Embora a acção directa anunciada no discurso fosse razoável – uma quarentena naval de Cuba para evitar entregas adicionais de armas – a avaliação de Cuba deturpa (possivelmente intencionalmente, mas provavelmente por ignorância) o número de beligerantes que os EUA enfrentavam. Fidel Castro estava muito longe de ser um fantoche soviético nesta disputa de olhares; muito pelo contrário, de facto, quatro dias depois, o líder cubano instaria Khrushchev a lançar um ataque nuclear de primeiro ataque contra a América, independentemente das consequências para a sua nação superada.

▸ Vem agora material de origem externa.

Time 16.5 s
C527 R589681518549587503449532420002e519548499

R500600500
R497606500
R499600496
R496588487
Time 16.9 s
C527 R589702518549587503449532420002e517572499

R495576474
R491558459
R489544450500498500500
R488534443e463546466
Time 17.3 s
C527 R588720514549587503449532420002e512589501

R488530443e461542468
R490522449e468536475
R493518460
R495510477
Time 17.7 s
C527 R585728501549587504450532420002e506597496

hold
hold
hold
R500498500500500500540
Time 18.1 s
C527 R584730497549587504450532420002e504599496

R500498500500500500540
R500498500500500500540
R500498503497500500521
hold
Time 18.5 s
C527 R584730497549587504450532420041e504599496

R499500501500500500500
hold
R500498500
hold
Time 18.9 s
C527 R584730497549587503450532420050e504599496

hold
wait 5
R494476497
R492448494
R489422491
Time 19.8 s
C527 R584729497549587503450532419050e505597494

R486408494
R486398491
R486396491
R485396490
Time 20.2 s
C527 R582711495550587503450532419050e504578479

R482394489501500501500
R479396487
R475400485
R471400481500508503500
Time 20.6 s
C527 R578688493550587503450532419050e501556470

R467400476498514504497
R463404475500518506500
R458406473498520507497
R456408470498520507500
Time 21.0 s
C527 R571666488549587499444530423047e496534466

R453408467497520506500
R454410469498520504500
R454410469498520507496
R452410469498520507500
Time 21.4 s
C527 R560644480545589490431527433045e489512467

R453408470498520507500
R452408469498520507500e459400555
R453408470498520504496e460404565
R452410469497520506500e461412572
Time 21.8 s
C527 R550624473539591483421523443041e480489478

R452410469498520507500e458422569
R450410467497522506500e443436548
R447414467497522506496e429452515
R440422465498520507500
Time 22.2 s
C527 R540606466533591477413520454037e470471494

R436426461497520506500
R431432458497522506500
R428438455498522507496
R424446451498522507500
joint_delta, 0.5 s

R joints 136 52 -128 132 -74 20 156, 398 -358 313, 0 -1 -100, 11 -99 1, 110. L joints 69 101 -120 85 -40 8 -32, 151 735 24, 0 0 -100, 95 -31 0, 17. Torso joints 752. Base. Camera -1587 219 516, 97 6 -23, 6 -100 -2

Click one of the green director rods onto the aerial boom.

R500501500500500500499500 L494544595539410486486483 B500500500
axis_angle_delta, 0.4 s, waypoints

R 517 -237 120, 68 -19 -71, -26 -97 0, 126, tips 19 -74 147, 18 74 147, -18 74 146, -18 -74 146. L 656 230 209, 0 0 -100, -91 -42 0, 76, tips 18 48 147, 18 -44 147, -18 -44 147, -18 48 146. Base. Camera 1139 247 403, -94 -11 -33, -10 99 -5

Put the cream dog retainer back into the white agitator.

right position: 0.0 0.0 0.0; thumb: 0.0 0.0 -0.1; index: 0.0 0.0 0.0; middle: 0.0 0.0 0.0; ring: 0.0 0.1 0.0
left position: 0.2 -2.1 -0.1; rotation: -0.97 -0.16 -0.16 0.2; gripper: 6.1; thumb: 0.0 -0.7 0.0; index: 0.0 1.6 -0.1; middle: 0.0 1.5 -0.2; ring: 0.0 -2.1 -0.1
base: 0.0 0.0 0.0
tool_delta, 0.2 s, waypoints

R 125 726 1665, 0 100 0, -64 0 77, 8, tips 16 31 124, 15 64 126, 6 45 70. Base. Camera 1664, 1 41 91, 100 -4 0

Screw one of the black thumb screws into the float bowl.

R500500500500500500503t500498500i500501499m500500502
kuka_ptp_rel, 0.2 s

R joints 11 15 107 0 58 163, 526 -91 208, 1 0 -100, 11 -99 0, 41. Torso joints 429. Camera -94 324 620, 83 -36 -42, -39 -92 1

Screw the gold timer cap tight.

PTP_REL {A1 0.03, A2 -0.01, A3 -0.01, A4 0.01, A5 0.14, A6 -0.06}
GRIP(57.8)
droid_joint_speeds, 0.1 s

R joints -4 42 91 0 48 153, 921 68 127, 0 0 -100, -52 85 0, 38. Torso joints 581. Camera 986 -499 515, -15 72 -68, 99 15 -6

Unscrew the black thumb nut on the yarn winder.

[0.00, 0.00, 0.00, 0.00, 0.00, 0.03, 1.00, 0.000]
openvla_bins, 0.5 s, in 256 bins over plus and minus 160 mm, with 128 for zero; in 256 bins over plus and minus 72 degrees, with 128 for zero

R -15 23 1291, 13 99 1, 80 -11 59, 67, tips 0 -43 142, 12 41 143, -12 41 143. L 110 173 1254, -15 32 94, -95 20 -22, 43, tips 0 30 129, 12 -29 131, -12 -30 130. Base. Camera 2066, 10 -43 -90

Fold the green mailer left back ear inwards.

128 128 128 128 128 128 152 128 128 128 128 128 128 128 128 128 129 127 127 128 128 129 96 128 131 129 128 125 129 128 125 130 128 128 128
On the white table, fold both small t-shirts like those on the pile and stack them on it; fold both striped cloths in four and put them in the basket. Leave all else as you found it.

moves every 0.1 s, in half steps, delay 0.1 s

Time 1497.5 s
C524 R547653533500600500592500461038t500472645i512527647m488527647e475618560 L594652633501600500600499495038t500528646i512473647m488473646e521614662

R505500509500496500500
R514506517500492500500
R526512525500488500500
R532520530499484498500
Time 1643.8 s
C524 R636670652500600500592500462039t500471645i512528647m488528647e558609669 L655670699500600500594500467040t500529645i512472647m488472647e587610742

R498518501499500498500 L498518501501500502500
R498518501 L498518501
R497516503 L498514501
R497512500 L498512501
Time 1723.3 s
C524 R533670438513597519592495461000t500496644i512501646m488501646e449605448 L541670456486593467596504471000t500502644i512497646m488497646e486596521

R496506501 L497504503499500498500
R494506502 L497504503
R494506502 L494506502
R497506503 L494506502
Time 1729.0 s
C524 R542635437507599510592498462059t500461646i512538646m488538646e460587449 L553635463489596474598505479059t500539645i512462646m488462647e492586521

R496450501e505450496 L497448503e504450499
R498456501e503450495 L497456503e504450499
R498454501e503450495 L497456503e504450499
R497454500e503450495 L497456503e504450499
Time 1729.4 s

Tanto o discurso de Kennedy em 22 de Outubro como os anos que passou a lidar com o líder revolucionário de Cuba estavam repletos de erros de cálculo e subestimações. Se Castro tivesse conseguido o que queria, a Terceira Guerra Mundial teria quase certamente sido desencadeada. [4]

6 Um momento não tão bom: vários medicamentos de JFK

Intelectual e temperamentalmente, John F. Kennedy estava excepcionalmente bem equipado para ser presidente. Fisicamente, ele estava uma bagunça. Embora escondido do público, está bem documentado que Kennedy sofria de inúmeras doenças, incluindo problemas digestivos e doença de Addison. Muitas vezes com dores insuportáveis, JFK também usava aparelho ortopédico. (Na verdade, é possível que o aparelho ortopédico de Kennedy lhe tenha custado a vida em 22 de novembro de 1963, ao mantê-lo em pé para receber o ferimento fatal na cabeça.)

Foi só na década de 2000 que o extenso coquetel de medicamentos que JFK tomou veio à tona. Além do hormônio adrenal sintético para a doença de Addison, Kennedy consumia regularmente analgésicos, ansiolíticos, estimulantes e pílulas para dormir. Freqüentemente, as doses foram aumentadas durante períodos estressantes. E um impasse nuclear certamente conta como estressante.

Quando ocorreu a crise dos mísseis, Kennedy estava tomando antiespasmódicos para colite, antibióticos para infecções do trato urinário e altas doses de hidrocortisona e testosterona. Isso se soma à codeína, Demerol e metadona para a dor; o estimulante Ritalina; meprobamato e librium para ansiedade; e barbitúricos para dormir.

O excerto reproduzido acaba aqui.